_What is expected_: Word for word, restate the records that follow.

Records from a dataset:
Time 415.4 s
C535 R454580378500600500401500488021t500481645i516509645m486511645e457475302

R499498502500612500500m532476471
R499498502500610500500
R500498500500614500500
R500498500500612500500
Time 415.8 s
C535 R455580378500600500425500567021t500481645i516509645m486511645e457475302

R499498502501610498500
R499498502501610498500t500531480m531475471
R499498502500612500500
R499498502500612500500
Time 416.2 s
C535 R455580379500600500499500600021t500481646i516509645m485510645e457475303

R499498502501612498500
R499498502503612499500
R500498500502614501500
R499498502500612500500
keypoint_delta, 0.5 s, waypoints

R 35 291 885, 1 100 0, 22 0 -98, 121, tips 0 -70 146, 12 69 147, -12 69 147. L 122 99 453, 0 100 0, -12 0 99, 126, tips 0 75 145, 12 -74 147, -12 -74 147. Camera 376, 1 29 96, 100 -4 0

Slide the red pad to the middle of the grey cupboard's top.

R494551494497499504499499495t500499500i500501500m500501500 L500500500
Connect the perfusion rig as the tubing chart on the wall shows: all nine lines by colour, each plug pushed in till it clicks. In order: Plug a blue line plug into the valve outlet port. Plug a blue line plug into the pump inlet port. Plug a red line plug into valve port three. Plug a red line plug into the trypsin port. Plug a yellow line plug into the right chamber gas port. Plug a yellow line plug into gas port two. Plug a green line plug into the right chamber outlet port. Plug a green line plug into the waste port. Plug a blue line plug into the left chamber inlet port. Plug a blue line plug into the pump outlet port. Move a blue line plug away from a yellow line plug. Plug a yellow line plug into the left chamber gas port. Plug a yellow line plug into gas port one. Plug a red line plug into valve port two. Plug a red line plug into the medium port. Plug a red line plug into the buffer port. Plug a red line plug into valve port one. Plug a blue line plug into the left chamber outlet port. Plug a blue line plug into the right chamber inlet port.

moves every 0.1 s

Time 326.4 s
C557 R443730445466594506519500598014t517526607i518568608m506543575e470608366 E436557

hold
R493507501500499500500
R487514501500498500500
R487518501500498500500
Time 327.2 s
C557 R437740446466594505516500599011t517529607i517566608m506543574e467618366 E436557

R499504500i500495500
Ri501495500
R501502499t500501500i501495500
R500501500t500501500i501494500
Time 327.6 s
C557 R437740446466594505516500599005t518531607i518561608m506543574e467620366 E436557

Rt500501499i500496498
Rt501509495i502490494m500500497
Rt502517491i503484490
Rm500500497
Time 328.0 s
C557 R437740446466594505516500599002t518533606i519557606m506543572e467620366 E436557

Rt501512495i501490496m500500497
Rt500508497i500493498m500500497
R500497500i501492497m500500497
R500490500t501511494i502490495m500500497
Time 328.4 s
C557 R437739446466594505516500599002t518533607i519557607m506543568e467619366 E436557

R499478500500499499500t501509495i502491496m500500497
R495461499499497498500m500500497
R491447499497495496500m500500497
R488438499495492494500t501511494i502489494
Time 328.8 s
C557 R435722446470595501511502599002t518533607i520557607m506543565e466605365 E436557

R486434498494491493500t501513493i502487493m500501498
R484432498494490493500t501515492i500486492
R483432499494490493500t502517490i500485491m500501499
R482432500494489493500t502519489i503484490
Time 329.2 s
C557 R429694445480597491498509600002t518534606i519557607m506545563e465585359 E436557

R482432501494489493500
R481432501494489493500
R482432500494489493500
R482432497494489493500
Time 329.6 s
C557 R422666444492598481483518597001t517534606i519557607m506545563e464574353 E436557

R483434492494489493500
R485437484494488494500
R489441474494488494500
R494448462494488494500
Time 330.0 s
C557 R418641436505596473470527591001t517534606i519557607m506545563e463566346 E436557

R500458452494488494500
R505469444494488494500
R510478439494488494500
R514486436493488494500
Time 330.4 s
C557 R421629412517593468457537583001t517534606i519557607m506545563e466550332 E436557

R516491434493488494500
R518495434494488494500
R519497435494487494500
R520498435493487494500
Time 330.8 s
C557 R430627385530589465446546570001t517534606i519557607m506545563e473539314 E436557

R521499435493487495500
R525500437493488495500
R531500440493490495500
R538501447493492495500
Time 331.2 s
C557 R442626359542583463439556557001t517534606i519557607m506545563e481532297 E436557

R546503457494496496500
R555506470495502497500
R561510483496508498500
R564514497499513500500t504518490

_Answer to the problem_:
Time 415.4 s
C535 R454580378500600500401500488021t500481645i516509645m486511645e457475302

R499498502500612500500m532476471
R499498502500610500500
R500498500500614500500
R500498500500612500500
Time 415.8 s
C535 R455580378500600500425500567021t500481645i516509645m486511645e457475302

R499498502501610498500
R499498502501610498500t500531480m531475471
R499498502500612500500
R499498502500612500500
Time 416.2 s
C535 R455580379500600500499500600021t500481646i516509645m485510645e457475303

R499498502501612498500
R499498502503612499500
R500498500502614501500
R499498502500612500500
keypoint_delta, 0.5 s, waypoints

R 35 291 885, 1 100 0, 22 0 -98, 121, tips 0 -70 146, 12 69 147, -12 69 147. L 122 99 453, 0 100 0, -12 0 99, 126, tips 0 75 145, 12 -74 147, -12 -74 147. Camera 376, 1 29 96, 100 -4 0

Slide the red pad to the middle of the grey cupboard's top.

R494551494497499504499499495t500499500i500501500m500501500 L500500500
Connect the perfusion rig as the tubing chart on the wall shows: all nine lines by colour, each plug pushed in till it clicks. In order: Plug a blue line plug into the valve outlet port. Plug a blue line plug into the pump inlet port. Plug a red line plug into valve port three. Plug a red line plug into the trypsin port. Plug a yellow line plug into the right chamber gas port. Plug a yellow line plug into gas port two. Plug a green line plug into the right chamber outlet port. Plug a green line plug into the waste port. Plug a blue line plug into the left chamber inlet port. Plug a blue line plug into the pump outlet port. Move a blue line plug away from a yellow line plug. Plug a yellow line plug into the left chamber gas port. Plug a yellow line plug into gas port one. Plug a red line plug into valve port two. Plug a red line plug into the medium port. Plug a red line plug into the buffer port. Plug a red line plug into valve port one. Plug a blue line plug into the left chamber outlet port. Plug a blue line plug into the right chamber inlet port.

moves every 0.1 s

Time 326.4 s
C557 R443730445466594506519500598014t517526607i518568608m506543575e470608366 E436557

hold
R493507501500499500500
R487514501500498500500
R487518501500498500500
Time 327.2 s
C557 R437740446466594505516500599011t517529607i517566608m506543574e467618366 E436557

R499504500i500495500
Ri501495500
R501502499t500501500i501495500
R500501500t500501500i501494500
Time 327.6 s
C557 R437740446466594505516500599005t518531607i518561608m506543574e467620366 E436557

Rt500501499i500496498
Rt501509495i502490494m500500497
Rt502517491i503484490
Rm500500497
Time 328.0 s
C557 R437740446466594505516500599002t518533606i519557606m506543572e467620366 E436557

Rt501512495i501490496m500500497
Rt500508497i500493498m500500497
R500497500i501492497m500500497
R500490500t501511494i502490495m500500497
Time 328.4 s
C557 R437739446466594505516500599002t518533607i519557607m506543568e467619366 E436557

R499478500500499499500t501509495i502491496m500500497
R495461499499497498500m500500497
R491447499497495496500m500500497
R488438499495492494500t501511494i502489494
Time 328.8 s
C557 R435722446470595501511502599002t518533607i520557607m506543565e466605365 E436557

R486434498494491493500t501513493i502487493m500501498
R484432498494490493500t501515492i500486492
R483432499494490493500t502517490i500485491m500501499
R482432500494489493500t502519489i503484490
Time 329.2 s
C557 R429694445480597491498509600002t518534606i519557607m506545563e465585359 E436557

R482432501494489493500
R481432501494489493500
R482432500494489493500
R482432497494489493500
Time 329.6 s
C557 R422666444492598481483518597001t517534606i519557607m506545563e464574353 E436557

R483434492494489493500
R485437484494488494500
R489441474494488494500
R494448462494488494500
Time 330.0 s
C557 R418641436505596473470527591001t517534606i519557607m506545563e463566346 E436557

R500458452494488494500
R505469444494488494500
R510478439494488494500
R514486436493488494500
Time 330.4 s
C557 R421629412517593468457537583001t517534606i519557607m506545563e466550332 E436557

R516491434493488494500
R518495434494488494500
R519497435494487494500
R520498435493487494500
Time 330.8 s
C557 R430627385530589465446546570001t517534606i519557607m506545563e473539314 E436557

R521499435493487495500
R525500437493488495500
R531500440493490495500
R538501447493492495500
Time 331.2 s
C557 R442626359542583463439556557001t517534606i519557607m506545563e481532297 E436557

R546503457494496496500
R555506470495502497500
R561510483496508498500
R564514497499513500500t504518490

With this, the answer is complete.